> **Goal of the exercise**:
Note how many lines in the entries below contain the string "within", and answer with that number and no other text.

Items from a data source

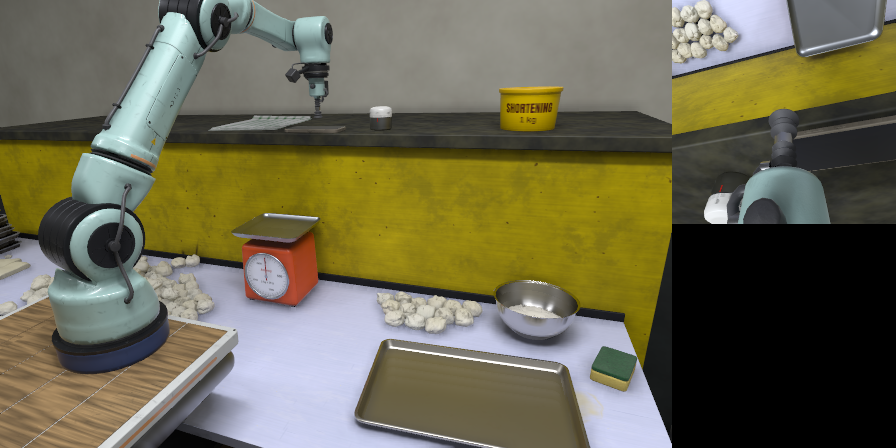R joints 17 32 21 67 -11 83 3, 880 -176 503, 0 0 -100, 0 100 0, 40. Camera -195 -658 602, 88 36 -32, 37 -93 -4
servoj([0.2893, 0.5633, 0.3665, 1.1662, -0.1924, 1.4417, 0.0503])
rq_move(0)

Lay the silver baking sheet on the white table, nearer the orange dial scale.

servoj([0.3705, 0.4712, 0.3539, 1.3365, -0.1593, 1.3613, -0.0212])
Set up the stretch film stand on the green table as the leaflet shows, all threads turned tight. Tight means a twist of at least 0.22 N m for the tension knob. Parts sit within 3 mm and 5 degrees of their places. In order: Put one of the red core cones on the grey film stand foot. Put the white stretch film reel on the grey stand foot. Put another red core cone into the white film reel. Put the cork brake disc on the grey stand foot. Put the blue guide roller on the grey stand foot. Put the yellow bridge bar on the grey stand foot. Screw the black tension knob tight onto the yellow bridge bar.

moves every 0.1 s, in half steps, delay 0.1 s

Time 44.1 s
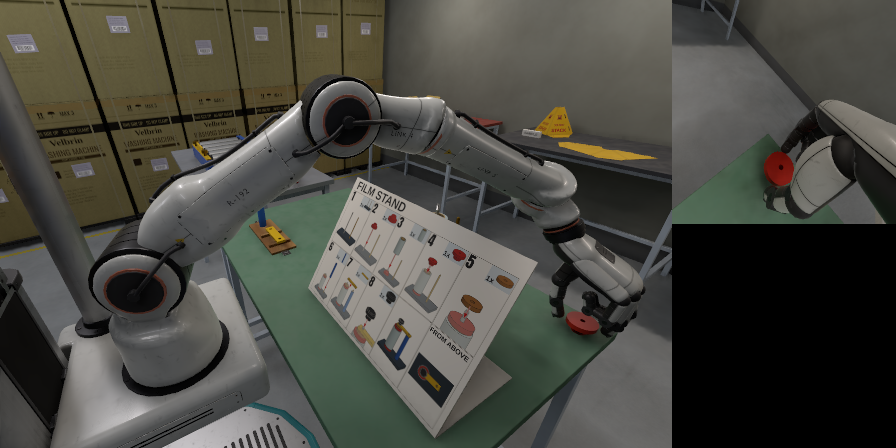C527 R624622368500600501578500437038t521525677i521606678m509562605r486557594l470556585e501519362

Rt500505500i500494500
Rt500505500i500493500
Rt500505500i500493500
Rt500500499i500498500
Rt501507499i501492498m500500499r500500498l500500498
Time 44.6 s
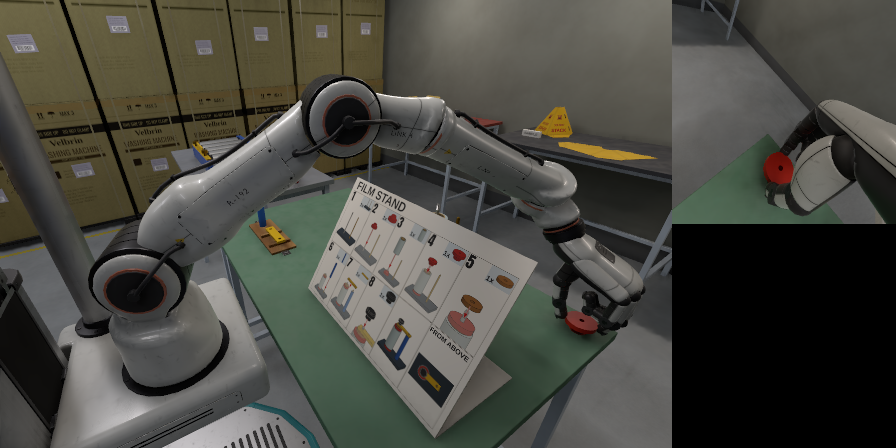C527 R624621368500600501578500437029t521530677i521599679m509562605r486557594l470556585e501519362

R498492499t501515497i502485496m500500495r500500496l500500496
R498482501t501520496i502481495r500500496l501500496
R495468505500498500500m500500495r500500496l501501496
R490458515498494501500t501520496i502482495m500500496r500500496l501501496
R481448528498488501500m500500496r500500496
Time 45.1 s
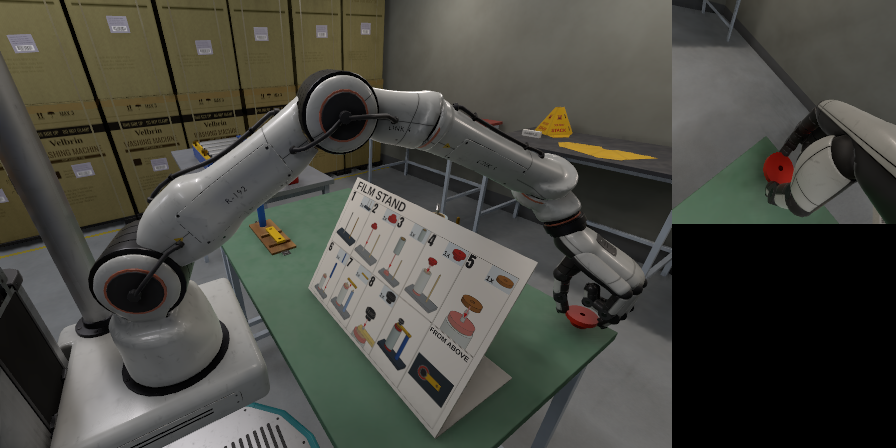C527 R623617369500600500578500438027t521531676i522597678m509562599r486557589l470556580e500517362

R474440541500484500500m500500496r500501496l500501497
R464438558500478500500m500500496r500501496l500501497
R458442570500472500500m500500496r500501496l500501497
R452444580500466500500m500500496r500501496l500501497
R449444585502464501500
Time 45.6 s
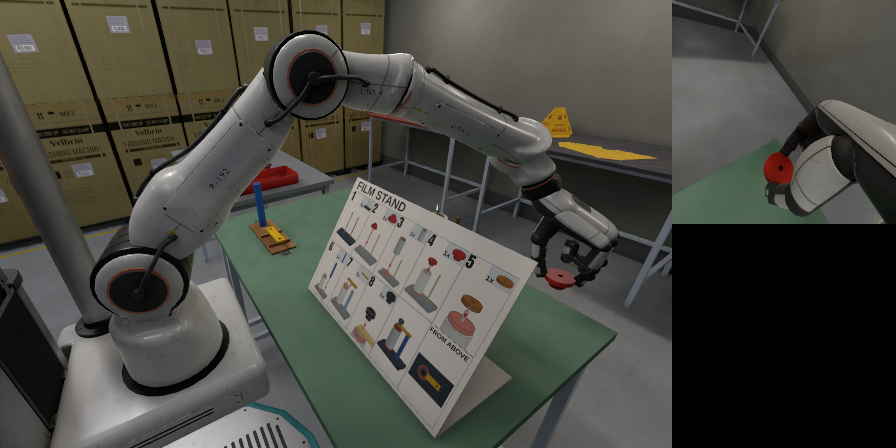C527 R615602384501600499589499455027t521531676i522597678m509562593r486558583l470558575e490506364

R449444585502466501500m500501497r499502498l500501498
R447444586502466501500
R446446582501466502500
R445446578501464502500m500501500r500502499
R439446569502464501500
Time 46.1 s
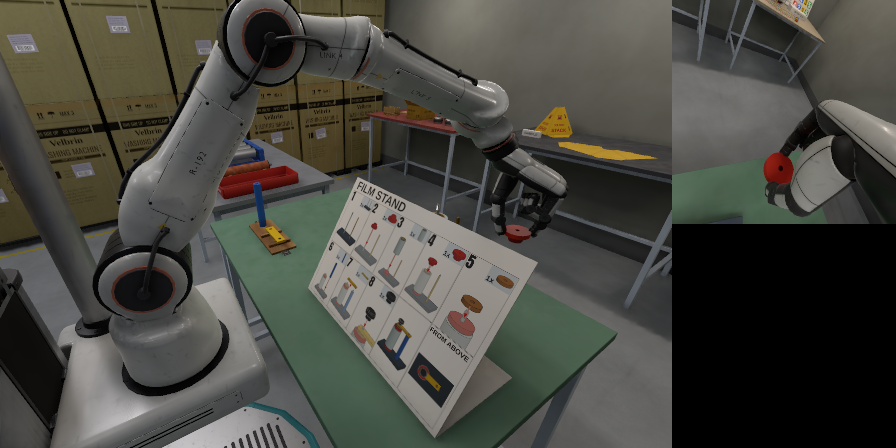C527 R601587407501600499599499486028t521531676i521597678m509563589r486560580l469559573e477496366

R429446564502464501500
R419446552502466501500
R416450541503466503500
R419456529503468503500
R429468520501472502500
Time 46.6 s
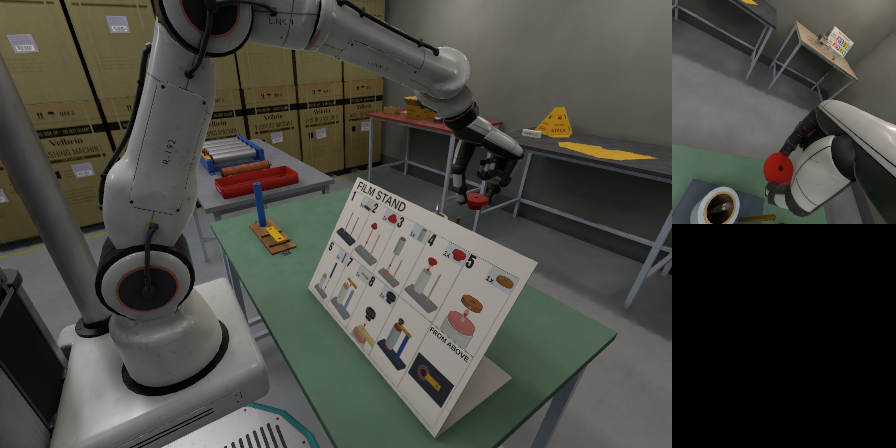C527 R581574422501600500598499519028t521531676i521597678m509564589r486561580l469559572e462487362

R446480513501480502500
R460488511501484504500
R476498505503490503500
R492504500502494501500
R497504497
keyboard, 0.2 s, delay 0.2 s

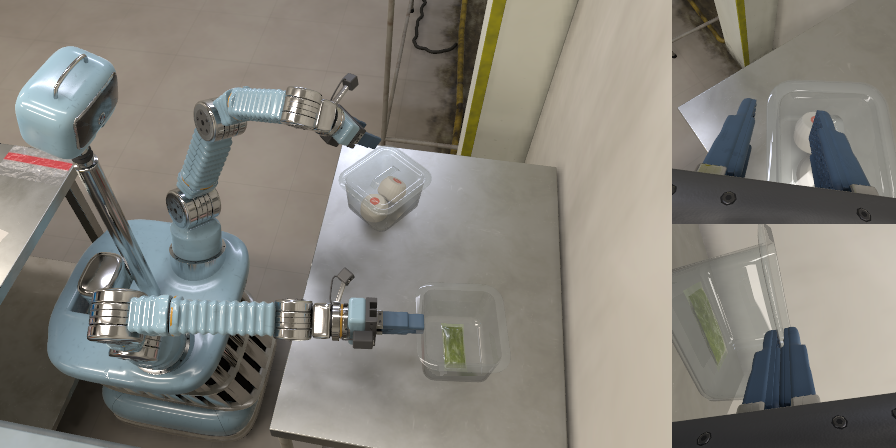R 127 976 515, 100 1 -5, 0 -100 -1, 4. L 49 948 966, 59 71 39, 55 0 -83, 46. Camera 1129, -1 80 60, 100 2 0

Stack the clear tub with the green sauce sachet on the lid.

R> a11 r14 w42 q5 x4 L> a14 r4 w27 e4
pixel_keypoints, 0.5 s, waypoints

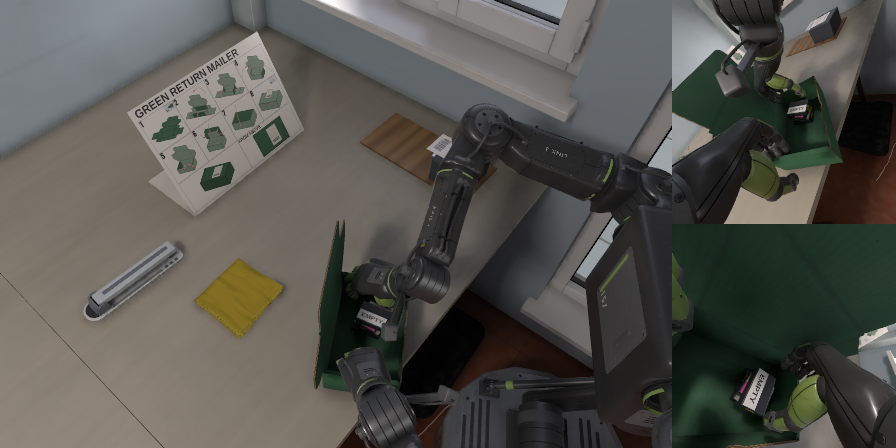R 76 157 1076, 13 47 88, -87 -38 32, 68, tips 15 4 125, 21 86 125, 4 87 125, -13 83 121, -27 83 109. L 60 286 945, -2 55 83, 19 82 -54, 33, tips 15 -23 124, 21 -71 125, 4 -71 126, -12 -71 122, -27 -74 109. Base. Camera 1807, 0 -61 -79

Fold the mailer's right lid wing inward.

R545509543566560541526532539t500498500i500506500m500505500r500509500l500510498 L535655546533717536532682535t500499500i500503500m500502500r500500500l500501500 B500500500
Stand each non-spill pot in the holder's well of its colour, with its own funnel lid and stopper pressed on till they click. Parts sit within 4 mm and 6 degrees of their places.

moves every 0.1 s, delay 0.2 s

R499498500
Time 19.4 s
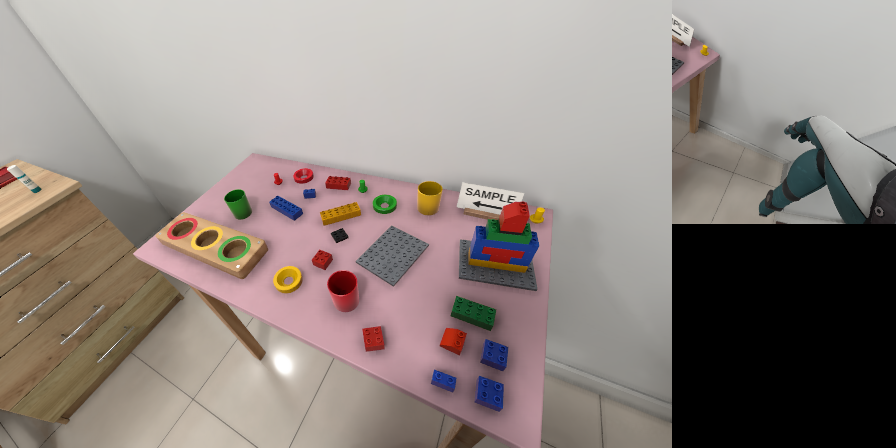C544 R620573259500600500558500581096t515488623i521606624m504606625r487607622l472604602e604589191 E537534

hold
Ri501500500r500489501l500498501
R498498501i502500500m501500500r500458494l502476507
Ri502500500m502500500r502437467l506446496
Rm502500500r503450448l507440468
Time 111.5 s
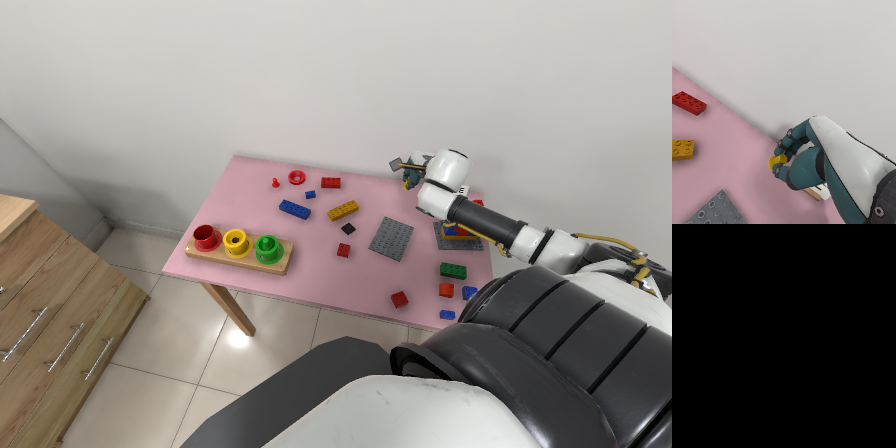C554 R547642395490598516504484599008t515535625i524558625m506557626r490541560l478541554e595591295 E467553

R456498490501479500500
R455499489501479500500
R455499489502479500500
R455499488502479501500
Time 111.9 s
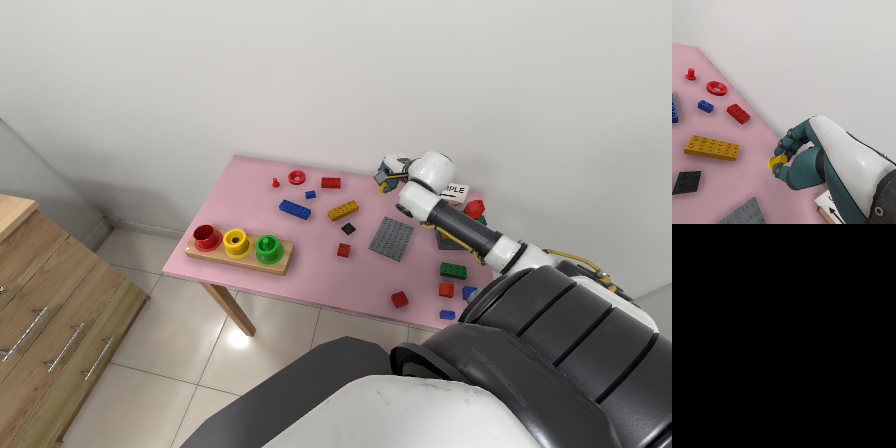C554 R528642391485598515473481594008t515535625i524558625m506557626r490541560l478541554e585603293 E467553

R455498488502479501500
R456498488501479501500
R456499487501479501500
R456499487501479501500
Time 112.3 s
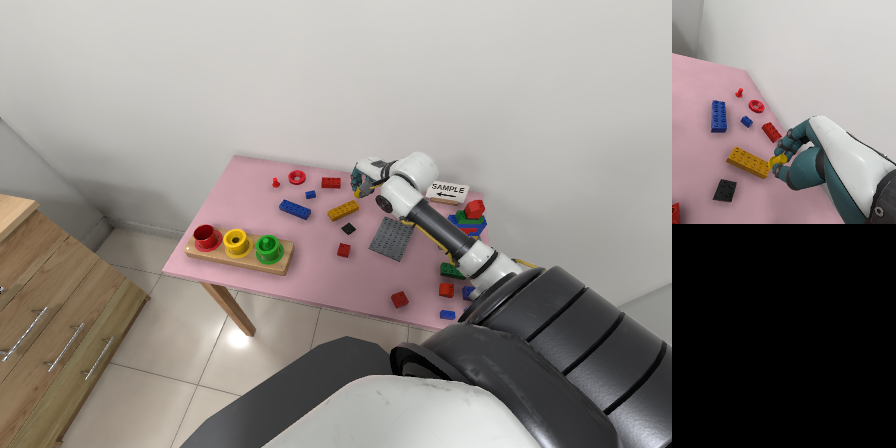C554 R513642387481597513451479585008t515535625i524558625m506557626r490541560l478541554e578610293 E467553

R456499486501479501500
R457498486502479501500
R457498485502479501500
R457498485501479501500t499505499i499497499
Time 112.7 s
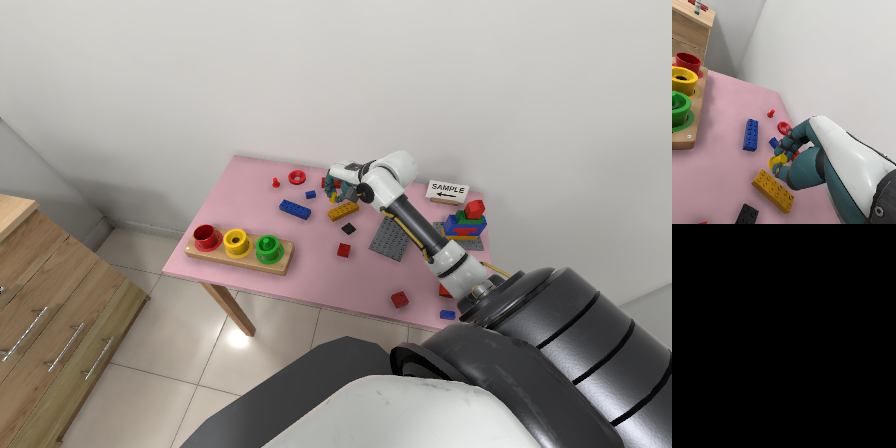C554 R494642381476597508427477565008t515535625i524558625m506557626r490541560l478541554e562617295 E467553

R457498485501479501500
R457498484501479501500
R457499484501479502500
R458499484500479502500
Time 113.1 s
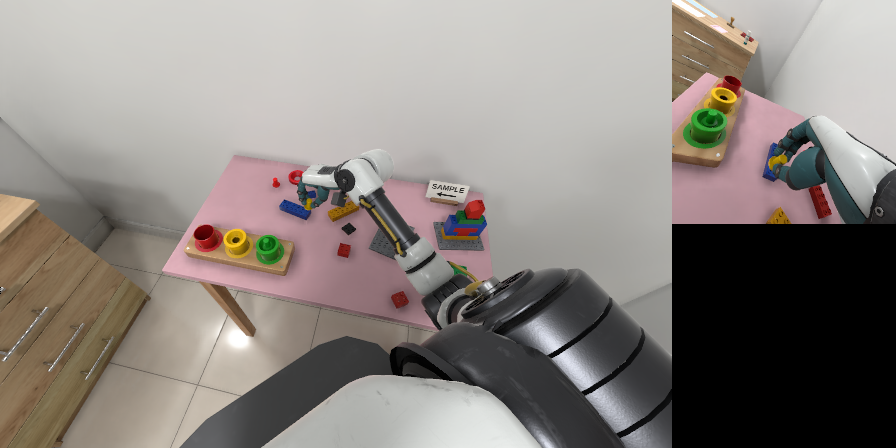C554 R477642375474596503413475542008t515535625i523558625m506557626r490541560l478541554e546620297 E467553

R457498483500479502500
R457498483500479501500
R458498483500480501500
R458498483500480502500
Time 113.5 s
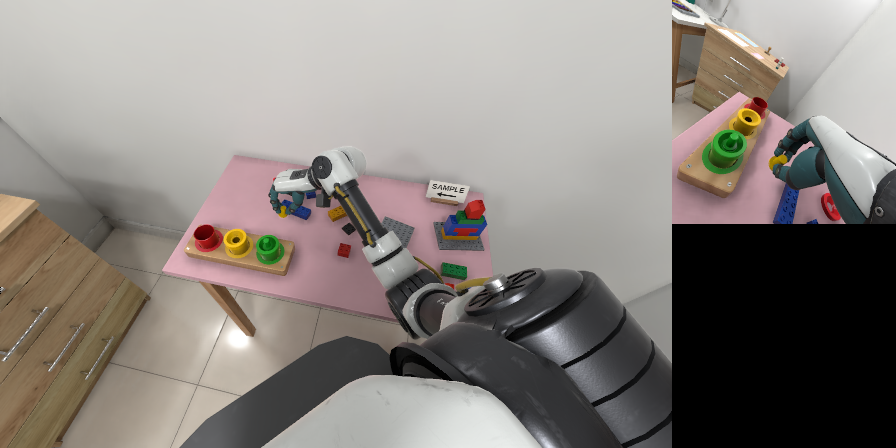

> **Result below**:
2